You are viewing a plain text version of this content. The canonical link for it is here.
Posted to dev@hive.apache.org by Edward Capriolo <ed...@gmail.com> on 2010/08/09 23:22:03 UTC

Hive local mode on by default for 0.6.0

I already caugh someone on IRC who was very surprised by the local
mode in hive trunk. Is local mode on by default?

Do you think the release 0.6.0 should have this on by default? There
have been a few issues like HIVE-1520, and it seems like letting this
out in the wild without actively turning it on might find edge cases
and complications.

Regards,
Edward

RE: Hive local mode on by default for 0.6.0

Posted by Joydeep Sen Sarma <js...@facebook.com>.
> I personally feel like it would be better to turn this off.

i agree. unless there's contrary opinion - i am just going to turn it off by default  in with some upcoming diff/checkin (and reply to this thread again)

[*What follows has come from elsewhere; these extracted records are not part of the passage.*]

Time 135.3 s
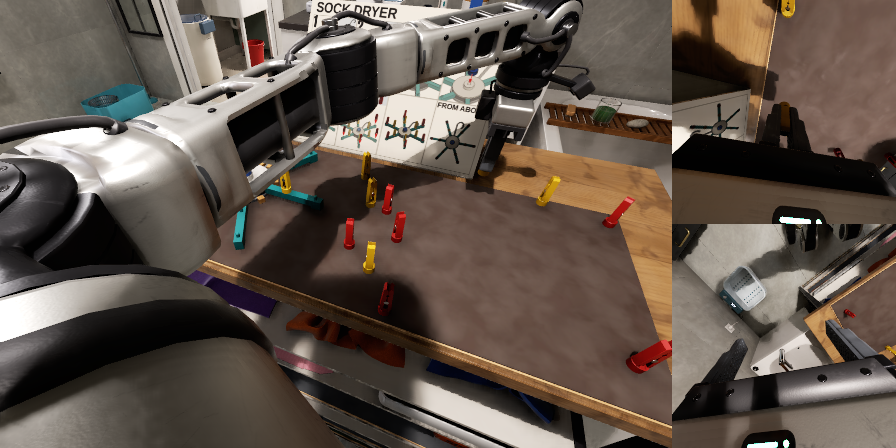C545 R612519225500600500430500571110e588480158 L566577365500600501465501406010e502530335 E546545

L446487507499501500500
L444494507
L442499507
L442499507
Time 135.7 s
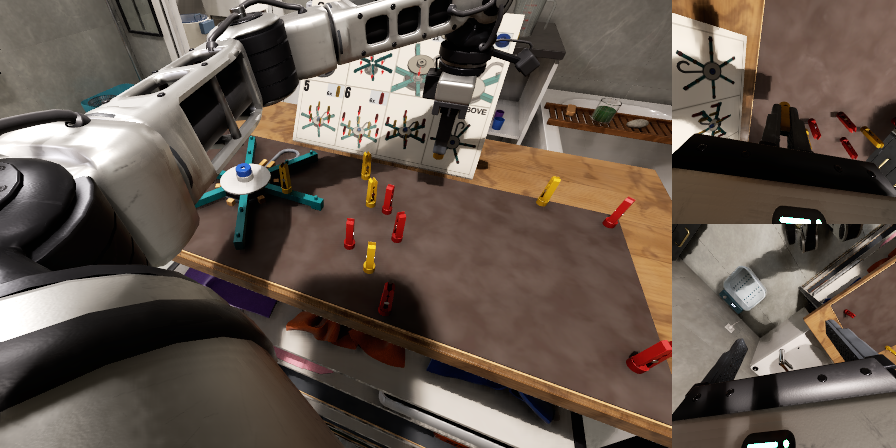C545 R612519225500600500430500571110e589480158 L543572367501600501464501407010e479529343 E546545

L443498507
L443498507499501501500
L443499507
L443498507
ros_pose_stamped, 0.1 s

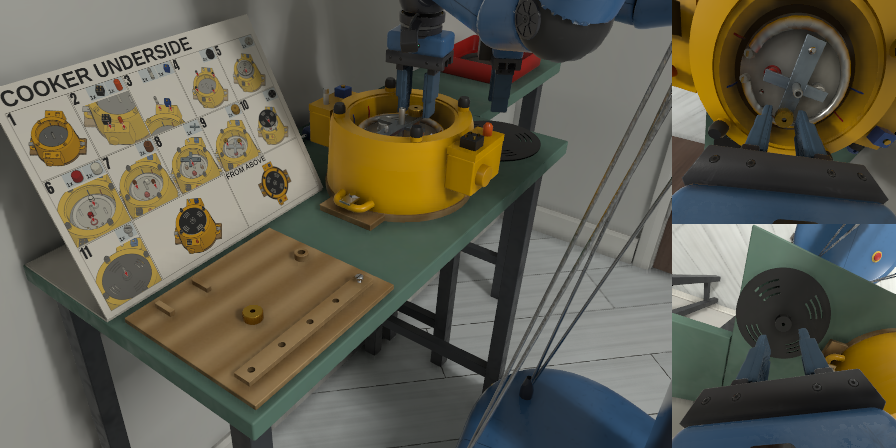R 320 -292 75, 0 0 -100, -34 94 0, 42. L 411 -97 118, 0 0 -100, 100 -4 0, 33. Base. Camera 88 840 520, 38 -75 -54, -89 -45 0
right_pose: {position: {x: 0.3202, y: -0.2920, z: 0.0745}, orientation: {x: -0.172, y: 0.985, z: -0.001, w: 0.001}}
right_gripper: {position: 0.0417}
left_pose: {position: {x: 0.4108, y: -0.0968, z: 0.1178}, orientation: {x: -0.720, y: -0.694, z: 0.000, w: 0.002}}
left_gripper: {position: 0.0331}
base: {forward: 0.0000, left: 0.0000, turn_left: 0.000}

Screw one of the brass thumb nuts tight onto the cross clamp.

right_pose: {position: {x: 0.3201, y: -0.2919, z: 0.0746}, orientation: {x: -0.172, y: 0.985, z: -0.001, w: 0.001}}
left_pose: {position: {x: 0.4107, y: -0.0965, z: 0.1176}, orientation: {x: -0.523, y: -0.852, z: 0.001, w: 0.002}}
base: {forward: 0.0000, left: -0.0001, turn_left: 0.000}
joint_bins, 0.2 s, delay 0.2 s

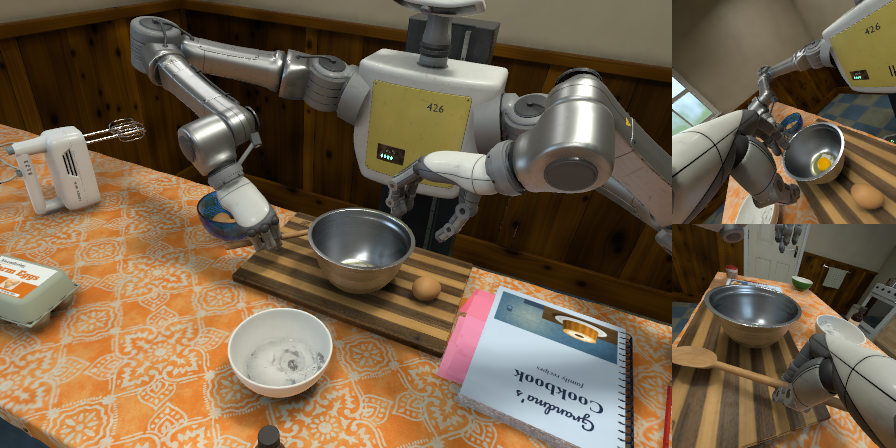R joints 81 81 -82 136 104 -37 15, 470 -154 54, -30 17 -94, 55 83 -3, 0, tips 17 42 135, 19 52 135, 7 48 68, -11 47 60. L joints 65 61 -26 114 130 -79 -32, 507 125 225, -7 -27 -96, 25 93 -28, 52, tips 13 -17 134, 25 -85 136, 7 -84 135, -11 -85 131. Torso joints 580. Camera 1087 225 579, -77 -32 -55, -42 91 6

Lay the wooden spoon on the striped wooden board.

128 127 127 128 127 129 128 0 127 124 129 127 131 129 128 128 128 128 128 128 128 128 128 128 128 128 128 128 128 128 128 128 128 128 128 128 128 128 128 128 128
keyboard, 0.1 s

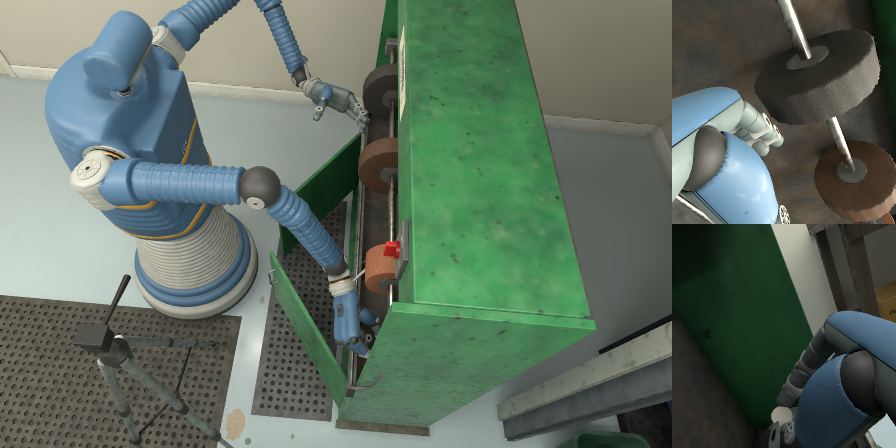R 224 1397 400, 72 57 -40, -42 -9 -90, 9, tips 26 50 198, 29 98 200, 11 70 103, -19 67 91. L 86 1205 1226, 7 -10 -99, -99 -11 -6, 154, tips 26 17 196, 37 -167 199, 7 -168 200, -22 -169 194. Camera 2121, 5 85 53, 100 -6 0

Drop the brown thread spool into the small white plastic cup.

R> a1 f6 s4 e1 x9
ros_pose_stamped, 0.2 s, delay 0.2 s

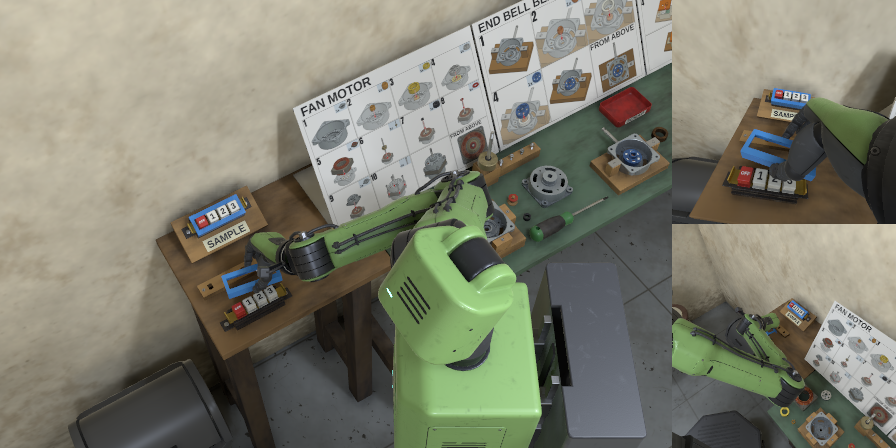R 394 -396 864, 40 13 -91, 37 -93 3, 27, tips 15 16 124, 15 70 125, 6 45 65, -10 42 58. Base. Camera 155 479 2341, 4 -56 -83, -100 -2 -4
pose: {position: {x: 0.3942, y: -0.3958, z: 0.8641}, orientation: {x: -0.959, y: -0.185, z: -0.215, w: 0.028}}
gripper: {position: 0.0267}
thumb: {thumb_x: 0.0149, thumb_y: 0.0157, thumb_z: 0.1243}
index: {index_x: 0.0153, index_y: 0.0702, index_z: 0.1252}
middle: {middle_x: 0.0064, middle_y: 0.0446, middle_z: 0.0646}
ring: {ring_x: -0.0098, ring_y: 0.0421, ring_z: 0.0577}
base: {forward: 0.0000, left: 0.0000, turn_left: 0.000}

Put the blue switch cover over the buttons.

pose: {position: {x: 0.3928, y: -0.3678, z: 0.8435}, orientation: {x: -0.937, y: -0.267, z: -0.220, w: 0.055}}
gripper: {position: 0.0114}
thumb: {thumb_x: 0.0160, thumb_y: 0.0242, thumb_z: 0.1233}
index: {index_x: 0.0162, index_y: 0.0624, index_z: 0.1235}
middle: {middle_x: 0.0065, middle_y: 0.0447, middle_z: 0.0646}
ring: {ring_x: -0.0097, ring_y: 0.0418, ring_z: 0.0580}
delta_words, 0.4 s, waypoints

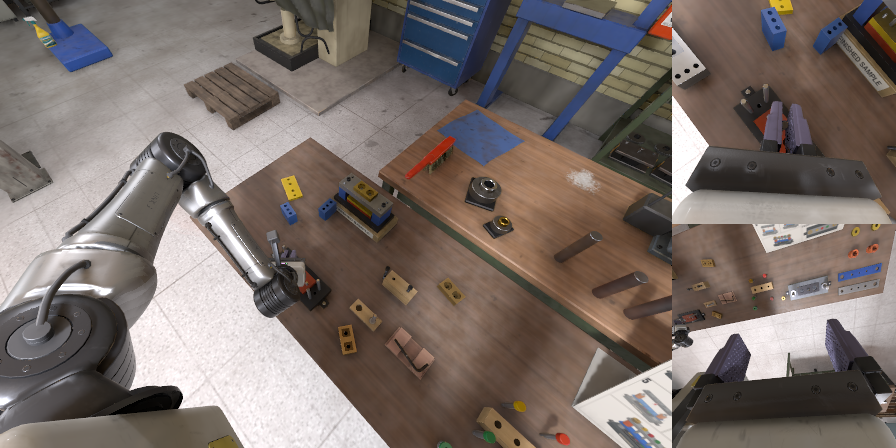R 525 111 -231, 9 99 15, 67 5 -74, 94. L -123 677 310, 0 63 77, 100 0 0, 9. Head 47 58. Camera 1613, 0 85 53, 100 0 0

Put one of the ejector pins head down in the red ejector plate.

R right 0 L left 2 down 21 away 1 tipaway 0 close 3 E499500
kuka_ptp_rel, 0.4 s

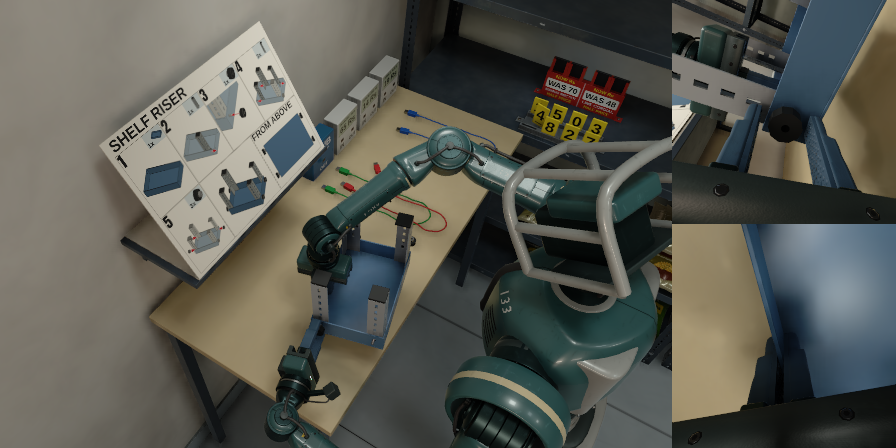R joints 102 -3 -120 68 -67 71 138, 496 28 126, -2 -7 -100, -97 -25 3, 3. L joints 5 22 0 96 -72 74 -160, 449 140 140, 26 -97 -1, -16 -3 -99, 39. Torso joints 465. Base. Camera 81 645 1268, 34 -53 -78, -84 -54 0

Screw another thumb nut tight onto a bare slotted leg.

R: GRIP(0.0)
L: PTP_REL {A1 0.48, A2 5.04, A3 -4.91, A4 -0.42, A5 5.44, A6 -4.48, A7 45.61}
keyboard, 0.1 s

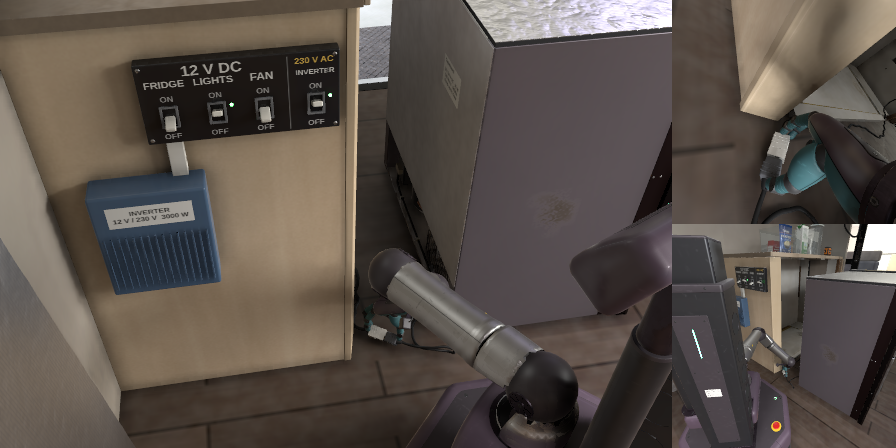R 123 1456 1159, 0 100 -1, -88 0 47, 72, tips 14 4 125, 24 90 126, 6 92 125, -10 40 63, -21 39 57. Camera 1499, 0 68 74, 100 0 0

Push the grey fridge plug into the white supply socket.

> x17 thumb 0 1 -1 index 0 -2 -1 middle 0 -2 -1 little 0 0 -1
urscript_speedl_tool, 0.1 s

(just realized that the title of this thread is misleading ..)
_______________________________________
From: Edward Capriolo [edlinuxguru@gmail.com]
Sent: Monday, August 09, 2010 8:04 PM
To: hive-dev@hadoop.apache.org
Subject: Re: Hive local mode on by default for 0.6.0

On Mon, Aug 9, 2010 at 9:28 PM, Joydeep Sen Sarma <js...@facebook.com> wrote:
> We enabled a feature called 'auto-local mode' (hive-1408). The query processor looks at the size of the input and decides dynamically whether local mode execution can be done. The determination is done on a per job level for a multi-job query.
>
> We enabled it by default in trunk so it can get some coverage. Local mode support in 0.6 has some bugs (in fact a big part of this jira was a comprehensive test for local mode and small fixes for the bugs that this uncovered). The relevant option is:
>
> set hive.exec.mode.local.auto=<true/false>
>
>
> I have been a little worried about enabling this by default - we can turn it off if required. The case that worries me the most is if a lot of users refer to scripts (via transform clauses) that are only available in the cluster nodes and not in the client node. Another assumption is that mapred.local.dir is set to a value valid on the client side (which may not be the case if the same hadoop config is being shared across client and server side).
>
> Promise to add some documentation on the wiki about this ASAP.
>
> -----Original Message-----
> From: Edward Capriolo [mailto:edlinuxguru@gmail.com]
> Sent: Monday, August 09, 2010 2:22 PM
> To: <hi...@hadoop.apache.org>
> Subject: Hive local mode on by default for 0.6.0
>
> I already caugh someone on IRC who was very surprised by the local
> mode in hive trunk. Is local mode on by default?
>
> Do you think the release 0.6.0 should have this on by default? There
> have been a few issues like HIVE-1520, and it seems like letting this
> out in the wild without actively turning it on might find edge cases
> and complications.
>
> Regards,
> Edward
>

Another thing is some people launch jobs from machines without
multiple-disks and cores, sometimes even from the namenode. I think on
these machines local performance will be poor or even dangerous. e.g.
OOM crashes name node and corrupts FSimage.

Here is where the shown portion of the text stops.